Below is the complete list of J.D. Kirk’s DCI Logan Crime Thrillers books in publication order. For this series, the chronological reading order is the same as the order of publication.
DCI Logan Crime Thrillers Books in Publication Order
- A Litter of Bones (2019)
- Thicker than Water (2019)
- The Killing Code (2019)
- Blood and Treachery (2019)
- The Last Bloody Straw (2020)
- A Whisper of Sorrows (2020)
- The Big Man Upstairs (2020)
- A Death Most Monumental (2020)
- A Snowball’s Chance in Hell (2020)
- Ahead of the Game (2021)
- An Isolated Incident (2021)
- Colder than the Grave (2021)
- Come Hell or High Water (2021)
- City of Scars (2022)
- Here Lie the Dead (2022)
- One For the Ages (2023)
- In Service of Death (2023)
- A Dead Man Walking (2023)
- Where the Pieces Lie (2024)
- A Killer of Influence (2024)
- A Rock and a Hard Place (2025)
- Better the Devil (2026)
About DCI Logan Crime Thrillers
J.D. Kirk’s DCI Logan books are a long-running Scottish crime series set in the Highlands, and that setting is far more than scenery. From the beginning, the novels use the north of Scotland as part of their identity: isolated communities, harsh weather, old loyalties, dark humour, and the constant sense that even beautiful places can hide ugly histories. Kirk’s own series page leans into exactly that mixture, describing a run of books packed with murder, mystery, and a distinctly Highland flavour, while also noting how central Jack Logan and his team are to the series’ appeal.

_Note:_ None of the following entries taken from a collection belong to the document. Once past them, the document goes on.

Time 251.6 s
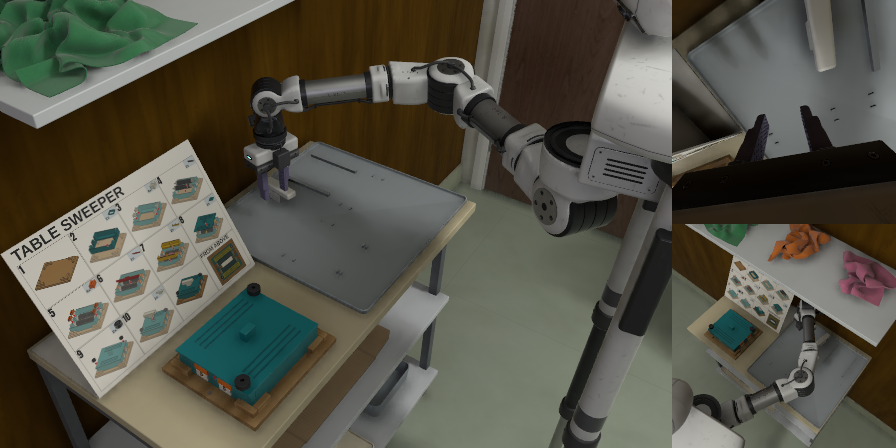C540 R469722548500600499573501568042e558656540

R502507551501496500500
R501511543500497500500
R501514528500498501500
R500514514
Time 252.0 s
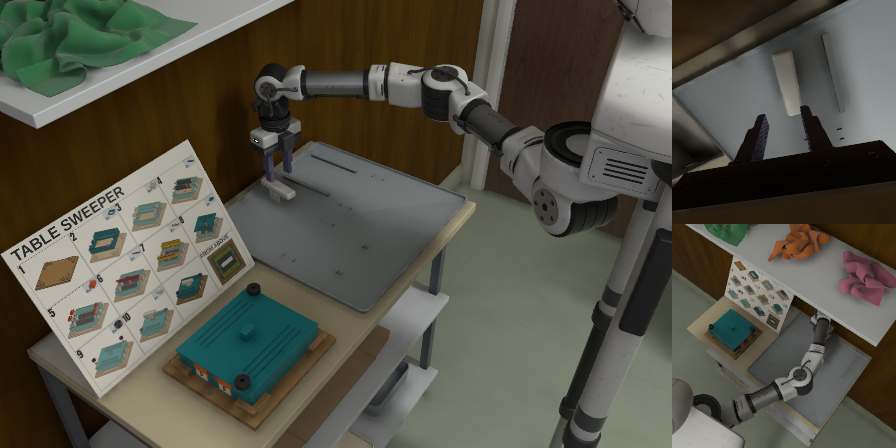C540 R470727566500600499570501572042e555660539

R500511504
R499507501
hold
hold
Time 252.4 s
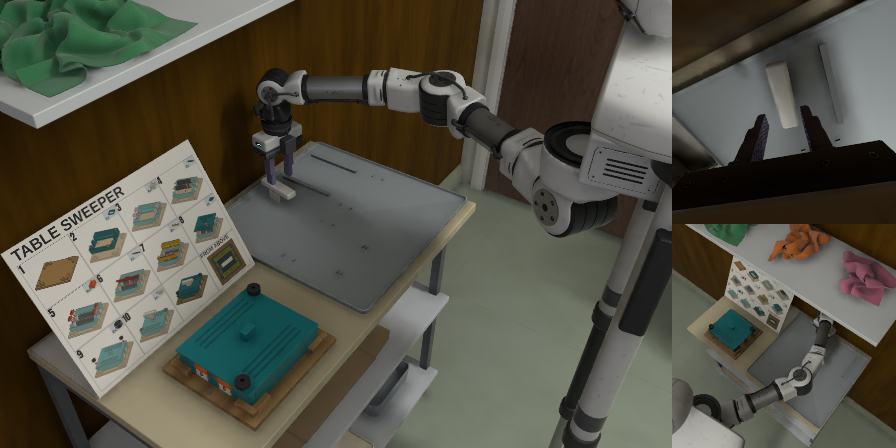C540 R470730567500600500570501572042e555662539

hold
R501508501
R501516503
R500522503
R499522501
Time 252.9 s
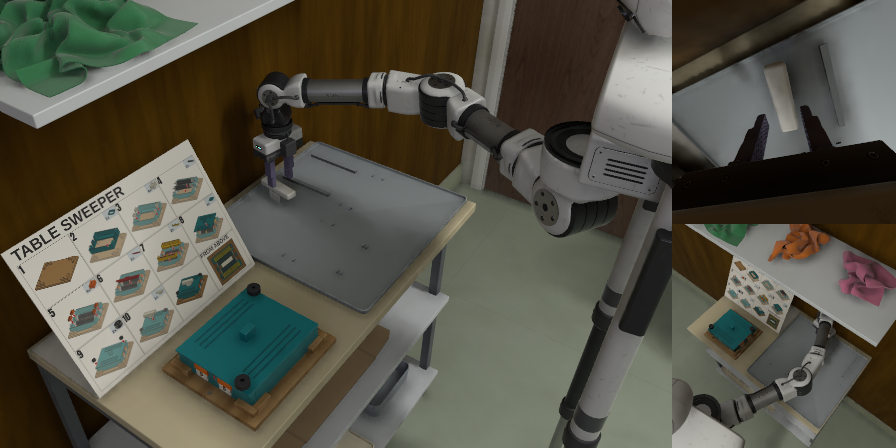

Jack Logan himself is one of the main reasons the books hold together over such a long run. He is not written as a glamorous genius detective or as a cold procedural machine. He is sharp, stubborn, often sarcastic, and clearly shaped by the place he works. That matters, because the series is strongest when it treats investigation as something personal as well as professional. Logan is dealing with killers, missing people, and long-buried violence, but he is also moving through communities where reputation, memory, and local ties matter almost as much as evidence. The books gain a lot from that balance. They are crime novels with pace, but they are also novels about a particular kind of place and the people who have to keep working inside it.
The first novel, A Litter of Bones, establishes the series clearly and effectively. From there, the run expands quickly through titles like Thicker than Water, The Killing Code, Blood and Treachery, and The Last Bloody Straw, building a body of work that is substantial without losing its sense of momentum. Major series listings show that the books continue well beyond those early entries, with at least twenty published or announced installments in the main Logan line, including later titles such as Where the Pieces Lie and Better the Devil. That scale tells you something important about the series: this is not a loose trilogy or a brief detective experiment. It is an established crime world with enough confidence to keep returning to Logan and his team year after year.
What helps the series avoid feeling mechanical is tone. Kirk’s books are plainly crime thrillers, often brutal in subject matter, but they are also known for their wit. The humour is not there to turn the murders into something light. It works more as pressure release, a dry and often very Scottish counterpoint to the darkness of the cases. That combination gives the series a recognisable voice. Many police procedurals can become interchangeable after enough installments, but Logan’s world seems to work because it refuses to flatten itself into pure gloom or pure puzzle-solving. The tension, the banter, and the Highland atmosphere all do different jobs at once.
Another strength is that the books are built as a true series without becoming impenetrable. The order matters because the recurring team, Logan’s personal history, and the emotional aftereffects of earlier cases accumulate over time. At the same time, the individual novels still revolve around their own investigations, so the line does not depend entirely on one giant unresolved master plot. That makes it rewarding for regular readers while still keeping the focus where it belongs: on the current case, the group dynamics, and the way the Highlands setting keeps shaping the mood of the books.
Within contemporary British and Scottish crime fiction, the DCI Logan books sit in a satisfying middle ground. They are not austere literary crime novels, and they are not throwaway action thrillers either. They offer a recurring detective, a vividly regional setting, a strong ensemble feel, and a tone that can move from grim to funny without breaking the series’ identity. That is probably why the line has grown so large and loyal. The draw is not just Jack Logan on his own, but the whole texture of the series: Highland murders, a team you want to spend time with, and a voice that knows crime fiction can be dark without becoming dull.